1.2. Model Evaluation

● Benchmark Testing: The pre-trained base model and the post-trained instruction-tuned model undergo multi-dimensional evaluation across natural language understanding, coding, mathematics, reasoning, and multilingual capabilities.

● Internal Automated Evaluation: The model’s performance in knowledge understanding, text generation, coding, etc., is evaluated using internal datasets, including English and Chinese assessments and multilingual capability evaluations.

● Reward Model Evaluation: The reward model of the Qwen2.5 series is evaluated separately using multiple benchmark tests, revealing limitations in current reward model evaluation methods.

● Long Text Processing Ability Evaluation: The model’s long text processing ability is evaluated using benchmarks such as RULER, LV-Eval, and Longbench-Chat, with Qwen2.5 showing excellent performance in long text processing, achieving 100% accuracy in a 1M token password retrieval task with Qwen2.5-Turbo.

Summary:

2. Model Architecture

2.1. Architecture

● The Qwen2.5 series includes dense models for open-source (e.g., Qwen2.5-0.5B/1.5B/3B/7B/14B/32B/72B) and MoE models for API services (e.g., Qwen2.5-Turbo and Qwen2.5-Plus).

● Dense models adopt a Transformer-based decoder architecture, incorporating technologies such as Grouped Query Attention (GQA), SwiGLU activation function, Rotary Positional Embeddings (RoPE), QKV bias, and RMSNorm.
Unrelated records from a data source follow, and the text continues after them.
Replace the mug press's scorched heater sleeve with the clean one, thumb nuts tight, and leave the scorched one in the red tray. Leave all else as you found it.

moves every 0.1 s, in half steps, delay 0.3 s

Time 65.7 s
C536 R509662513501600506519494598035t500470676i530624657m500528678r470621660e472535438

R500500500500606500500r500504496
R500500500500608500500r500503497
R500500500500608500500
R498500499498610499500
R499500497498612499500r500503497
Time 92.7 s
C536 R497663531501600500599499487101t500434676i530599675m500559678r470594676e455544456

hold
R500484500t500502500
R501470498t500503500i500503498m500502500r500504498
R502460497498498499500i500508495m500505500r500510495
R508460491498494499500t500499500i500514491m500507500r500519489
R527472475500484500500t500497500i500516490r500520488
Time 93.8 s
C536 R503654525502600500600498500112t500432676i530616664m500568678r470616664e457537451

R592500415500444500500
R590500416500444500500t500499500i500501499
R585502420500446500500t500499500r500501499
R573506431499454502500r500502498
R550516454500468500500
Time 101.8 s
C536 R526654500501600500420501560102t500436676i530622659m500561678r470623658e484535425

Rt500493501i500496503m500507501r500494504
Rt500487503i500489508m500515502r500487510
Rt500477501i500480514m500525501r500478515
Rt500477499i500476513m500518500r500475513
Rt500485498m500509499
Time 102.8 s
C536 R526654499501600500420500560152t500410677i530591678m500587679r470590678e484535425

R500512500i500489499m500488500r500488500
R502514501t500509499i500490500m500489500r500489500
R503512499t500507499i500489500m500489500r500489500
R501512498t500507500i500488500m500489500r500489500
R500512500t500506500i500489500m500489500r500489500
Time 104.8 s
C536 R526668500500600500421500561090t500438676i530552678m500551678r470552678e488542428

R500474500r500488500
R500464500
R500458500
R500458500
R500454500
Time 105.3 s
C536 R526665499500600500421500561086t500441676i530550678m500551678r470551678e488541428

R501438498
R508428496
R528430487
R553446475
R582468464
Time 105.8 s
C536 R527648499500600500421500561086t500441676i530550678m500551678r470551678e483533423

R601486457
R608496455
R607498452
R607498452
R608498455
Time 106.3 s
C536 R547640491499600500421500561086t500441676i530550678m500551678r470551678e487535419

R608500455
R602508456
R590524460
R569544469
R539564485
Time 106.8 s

● MoE models replace standard feed-forward network (FFN) layers with specialized MoE layers, achieving expert segmentation and shared expert routing, enhancing model performance.

2.2. Tokenizer

● Utilizes Qwen’s tokenizer to implement byte-level byte pair encoding (BBPE), with a vocabulary of 151,643 regular tokens.

● Control tokens are expanded from 3 to 22, with new tokens added for tool functionalities, enhancing model capabilities and consistency.

Summary:

3. Pre-training

3.1. Data Preparation

● Data Filtering: The Qwen2-Instruct model is used as a data quality filter, improving data quality through multi-dimensional analysis of training samples, refining previous filtering methods.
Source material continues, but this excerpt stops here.